Checking for signs of trouble in network equipment to determine if it's compromised or malfunctioning
Checking for signs of trouble in network equipment to determine if it's compromised or malfunctioning
It can still be helpful since affecting the entire network suggests it might be broadcast traffic rather than a direct router hit. Best would be a managed switch reflecting NVR traffic to a PC for recording, or a PC equipped with two NICs handling the same path between NVR and switch.

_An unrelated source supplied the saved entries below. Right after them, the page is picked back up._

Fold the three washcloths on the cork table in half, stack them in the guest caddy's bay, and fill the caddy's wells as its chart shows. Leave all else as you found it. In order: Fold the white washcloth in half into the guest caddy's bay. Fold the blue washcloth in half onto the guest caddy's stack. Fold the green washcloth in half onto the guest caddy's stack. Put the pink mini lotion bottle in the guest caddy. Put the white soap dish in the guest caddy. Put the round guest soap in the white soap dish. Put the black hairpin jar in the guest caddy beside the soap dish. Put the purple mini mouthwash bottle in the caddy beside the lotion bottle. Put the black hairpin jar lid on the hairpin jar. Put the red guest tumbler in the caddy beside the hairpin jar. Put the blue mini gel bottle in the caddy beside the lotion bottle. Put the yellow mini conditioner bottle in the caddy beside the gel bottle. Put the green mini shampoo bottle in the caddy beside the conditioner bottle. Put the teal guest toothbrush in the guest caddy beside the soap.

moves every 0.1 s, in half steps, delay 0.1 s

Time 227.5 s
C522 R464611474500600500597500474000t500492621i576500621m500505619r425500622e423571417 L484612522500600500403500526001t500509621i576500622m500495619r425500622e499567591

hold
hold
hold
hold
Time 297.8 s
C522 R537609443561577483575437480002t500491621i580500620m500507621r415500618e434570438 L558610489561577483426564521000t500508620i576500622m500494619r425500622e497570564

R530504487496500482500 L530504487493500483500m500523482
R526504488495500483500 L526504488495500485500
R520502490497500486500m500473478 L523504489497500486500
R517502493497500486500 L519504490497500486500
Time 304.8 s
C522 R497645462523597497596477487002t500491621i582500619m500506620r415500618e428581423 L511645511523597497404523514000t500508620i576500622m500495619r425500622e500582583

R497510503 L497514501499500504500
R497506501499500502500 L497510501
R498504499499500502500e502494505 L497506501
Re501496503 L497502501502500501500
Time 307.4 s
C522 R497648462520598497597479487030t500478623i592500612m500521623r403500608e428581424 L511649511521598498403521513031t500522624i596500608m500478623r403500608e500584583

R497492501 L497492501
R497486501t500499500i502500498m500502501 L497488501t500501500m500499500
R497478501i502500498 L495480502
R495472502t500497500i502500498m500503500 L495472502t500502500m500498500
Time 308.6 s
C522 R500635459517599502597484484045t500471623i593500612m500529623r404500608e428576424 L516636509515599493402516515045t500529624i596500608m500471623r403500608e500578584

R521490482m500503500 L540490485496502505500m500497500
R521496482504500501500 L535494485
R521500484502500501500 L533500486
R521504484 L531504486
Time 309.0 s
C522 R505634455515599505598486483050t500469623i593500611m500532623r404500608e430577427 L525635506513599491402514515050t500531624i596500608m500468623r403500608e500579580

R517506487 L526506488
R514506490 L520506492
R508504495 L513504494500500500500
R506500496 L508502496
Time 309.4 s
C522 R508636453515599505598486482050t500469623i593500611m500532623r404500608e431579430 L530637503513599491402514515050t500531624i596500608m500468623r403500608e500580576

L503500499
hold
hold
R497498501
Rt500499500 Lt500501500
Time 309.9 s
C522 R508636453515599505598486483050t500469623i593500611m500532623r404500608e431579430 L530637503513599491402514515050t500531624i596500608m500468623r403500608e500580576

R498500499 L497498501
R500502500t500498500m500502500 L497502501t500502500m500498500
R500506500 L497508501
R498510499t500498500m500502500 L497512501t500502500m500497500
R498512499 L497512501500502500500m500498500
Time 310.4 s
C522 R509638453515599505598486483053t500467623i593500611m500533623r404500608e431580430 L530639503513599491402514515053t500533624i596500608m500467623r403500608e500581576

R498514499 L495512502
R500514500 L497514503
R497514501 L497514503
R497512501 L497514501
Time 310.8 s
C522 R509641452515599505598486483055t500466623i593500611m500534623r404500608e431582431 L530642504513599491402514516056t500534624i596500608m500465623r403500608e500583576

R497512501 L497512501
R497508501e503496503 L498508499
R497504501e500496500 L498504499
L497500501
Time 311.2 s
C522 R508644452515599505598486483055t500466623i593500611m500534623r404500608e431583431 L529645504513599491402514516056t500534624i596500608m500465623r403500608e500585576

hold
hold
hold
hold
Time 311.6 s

I successfully resolved the issue and determined the NVR was acting maliciously. I obtained a switch capable of port mirroring and analyzed the traffic using Wireshark. The findings included DNS requests to unusual domains and repeated attempts to connect via TCP to an IP address from an obfuscation service. These domains were linked to a trojan/bot analysis. Since the NVR wasn't responding to queries and no TCP connections were established, it's likely the control server was blocked or taken down. I may need to scan the entire network for similar traffic if the trojan has spread. Thanks for your support, especially Alex. I hadn't realized affordable switches with port mirroring existed before you mentioned them.
The DVR is a specific brand and model, but I don't have its exact details. If you need more information, you might want to check the product documentation or contact the manufacturer.
It's a Linux-based system with an x86 processor. The setup was poorly secured—exposed HTTP port and default credentials—which explains the incident. Clearly, many mistakes were made during configuration. This device isn't entirely trustworthy, even though it seems suspicious on its own. It's a DIGIEVER DS-4205 Pro.